Die starke lokale Loyalität der Mikronesier lässt sich zum Teil auch durch die Schwierigkeit erklären, an einen Ort zu reisen, der sehr weit von zu Hause entfernt war, insbesondere für die vielen Bewohner der Hochinseln, die keine Hochseekanus hatten. Von den Hochinselvölkern praktizierten nur die Yapesen zur Zeit der Ankunft der Europäer die Navigation auf offener See. Sie segelten nach Palau und zu einigen der Atolle in den Zentralkarolinen. Die übrigen Hochinselvölker segelten meist näher an ihren Heimatinseln, obwohl sie von Zeit zu Zeit von Tieflandbewohnern besucht wurden. Die Bewohner der niedrigen Inseln besuchten die hohen Inseln mit ihrem fruchtbareren Boden und ihrer größeren Höhe, um sich mit Nahrungsmitteln und anderen Dingen zu versorgen, die es auf den Atollen nicht gab, und um nach einem Zyklon oder einer Dürre Zuflucht zu suchen. Die Bewohner der niedrigen Inseln besuchten sich auch gegenseitig auf der Suche nach Ehepartnern und um Hilfe nach Wirbelstürmen zu erhalten. Einige der niedrigen Inselbewohner, vor allem im sturmgepeitschten Gebiet der Zentralkarolinen zwischen Chuuk und Yap sowie in den Marshalls, gehörten zu den geschicktesten Navigatoren von Hochseekanus. Diese Inselbewohner benutzten komplexe Navigationshilfen, die als „Stockkarten“ bekannt sind – Gedächtnishilfen aus Stöcken, Fasern und Muscheln, die ihnen halfen, die Wellen- und Seegangsmuster des Ozeans zu lesen.
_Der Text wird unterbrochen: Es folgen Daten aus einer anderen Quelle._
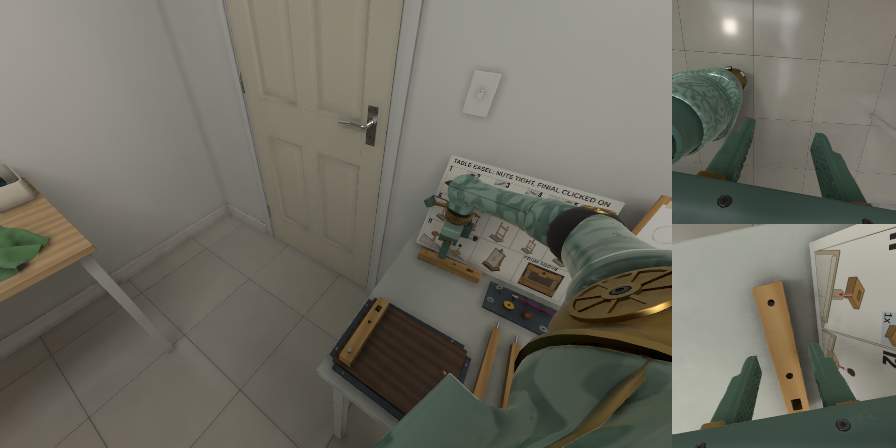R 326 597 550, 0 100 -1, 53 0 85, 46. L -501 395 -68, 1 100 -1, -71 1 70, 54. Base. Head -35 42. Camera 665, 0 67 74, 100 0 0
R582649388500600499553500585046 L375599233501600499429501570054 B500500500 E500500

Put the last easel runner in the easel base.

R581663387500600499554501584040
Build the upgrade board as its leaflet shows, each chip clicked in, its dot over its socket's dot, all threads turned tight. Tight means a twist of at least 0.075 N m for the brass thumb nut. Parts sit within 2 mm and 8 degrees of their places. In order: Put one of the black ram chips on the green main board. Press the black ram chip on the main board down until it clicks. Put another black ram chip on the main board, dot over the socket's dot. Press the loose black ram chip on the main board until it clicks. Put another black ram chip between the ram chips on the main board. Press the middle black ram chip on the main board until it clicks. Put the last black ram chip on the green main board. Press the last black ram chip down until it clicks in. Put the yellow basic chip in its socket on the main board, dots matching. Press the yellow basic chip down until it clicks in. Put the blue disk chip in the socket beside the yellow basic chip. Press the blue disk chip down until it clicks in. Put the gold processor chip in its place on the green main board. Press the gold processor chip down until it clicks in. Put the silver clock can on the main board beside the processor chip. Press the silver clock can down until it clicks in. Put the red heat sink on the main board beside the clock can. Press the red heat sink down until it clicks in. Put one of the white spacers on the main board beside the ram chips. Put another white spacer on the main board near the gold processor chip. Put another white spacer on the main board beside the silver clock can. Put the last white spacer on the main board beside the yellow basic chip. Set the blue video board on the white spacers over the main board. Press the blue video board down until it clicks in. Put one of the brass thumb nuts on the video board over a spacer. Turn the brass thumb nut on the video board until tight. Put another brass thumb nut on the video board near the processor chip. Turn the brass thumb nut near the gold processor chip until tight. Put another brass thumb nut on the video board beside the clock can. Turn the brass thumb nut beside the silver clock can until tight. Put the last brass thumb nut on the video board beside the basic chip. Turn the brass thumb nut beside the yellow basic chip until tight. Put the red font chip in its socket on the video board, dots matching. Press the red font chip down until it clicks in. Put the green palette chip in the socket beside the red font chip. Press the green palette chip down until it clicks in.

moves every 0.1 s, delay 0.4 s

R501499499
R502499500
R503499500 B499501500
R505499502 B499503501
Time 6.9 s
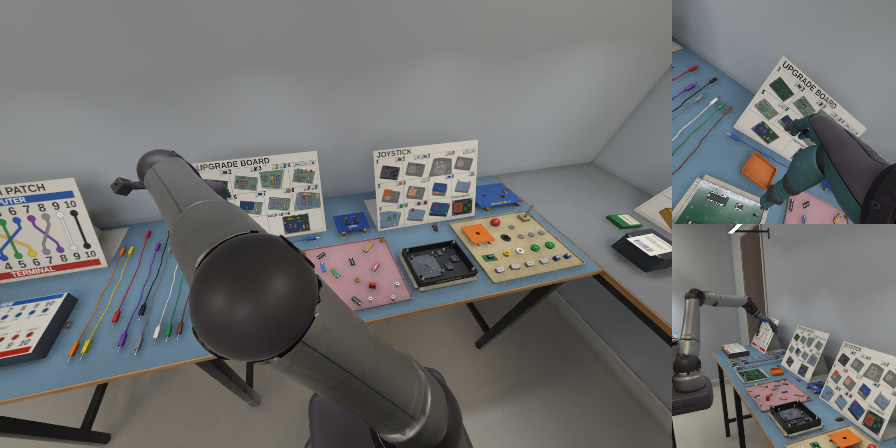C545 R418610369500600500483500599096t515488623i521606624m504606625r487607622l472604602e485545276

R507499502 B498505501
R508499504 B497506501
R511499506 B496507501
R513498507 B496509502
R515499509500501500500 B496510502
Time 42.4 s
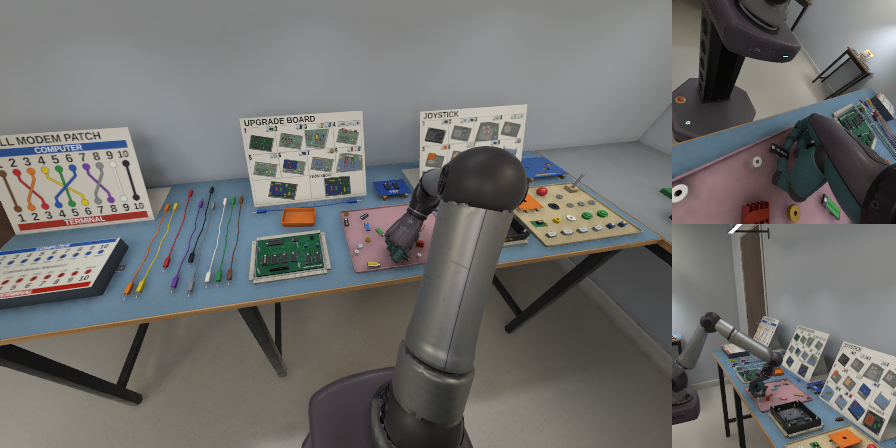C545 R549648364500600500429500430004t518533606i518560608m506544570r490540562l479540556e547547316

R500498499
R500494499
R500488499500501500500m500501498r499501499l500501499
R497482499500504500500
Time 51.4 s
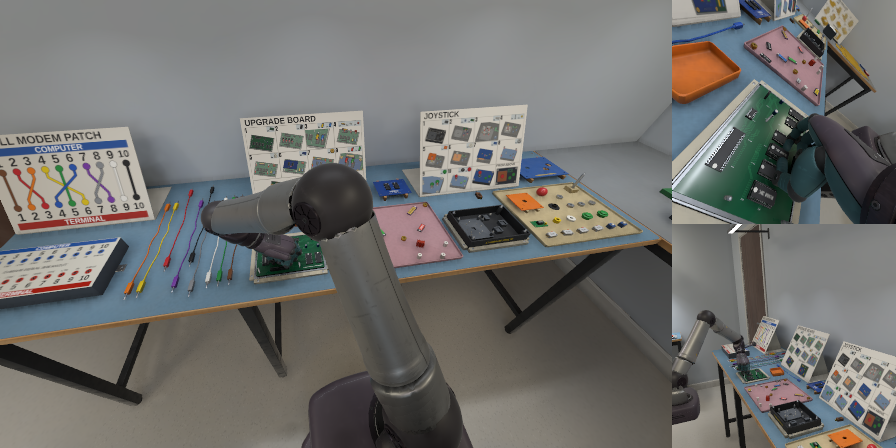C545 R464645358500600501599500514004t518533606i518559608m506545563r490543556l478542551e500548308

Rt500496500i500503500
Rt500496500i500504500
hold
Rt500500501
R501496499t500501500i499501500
Satawal, Mikronesien: Auslegerkanu
Satawal, Mikronesien: Auslegerkanu

Inselbewohner der Insel Satawal in den Föderierten Staaten von Mikronesien segeln ein handgefertigtes Auslegerkanu.

© Nicholas DeVore III/Bruce Coleman Inc.

Mikronesische Seefahrer haben eine wichtige Rolle bei der Wiederbelebung der polynesischen Navigation gespielt. Mau Piailug (geb. 1932), der auf Satawal in den Föderierten Staaten von Mikronesien aufwuchs, wo die traditionelle Navigation noch immer praktiziert wird, steuerte 1976 das rekonstruierte polynesische Reisekanu Hokule’a auf seiner Jungfernfahrt von Hawaii nach Tahiti. Später bildete er den hawaiianischen Seefahrer Nainoa Thompson aus, der in der Folge viele andere ausbildete. Die Seefahrt wurde bis ins 21. Jahrhundert fortgesetzt, und 2007 segelte die Hokule’a nach Satawal, um das Kanu Alingano Maisu zu begleiten, das Mau Piailug als Dank für seinen Beitrag zur Wiederbelebung der pazifischen Seefahrertraditionen geschenkt wurde.

Frühe Berichte lassen vermuten, dass die Bevölkerung Mikronesiens zur Zeit des europäischen Kontakts in einem guten Gleichgewicht mit ihren natürlichen Ressourcen stand. Da das Klima im Laufe des Jahres wenig schwankte, reichte ein moderater Arbeitsaufwand für ein komfortables Überleben aus, und es blieb viel Zeit für Aktivitäten wie Tanzen, Feiern und Besuche bei Freunden und Verwandten. Die Zeit der Jugend wurde oft verlängert, da die Erwachsenen es sich leisten konnten, ihre Kinder zu verwöhnen. Diese positive Einstellung zum Freizeitvergnügen war besonders charakteristisch für die Bewohner der hohen Inseln mit ihrem fruchtbareren Boden und ihrem sichereren Leben.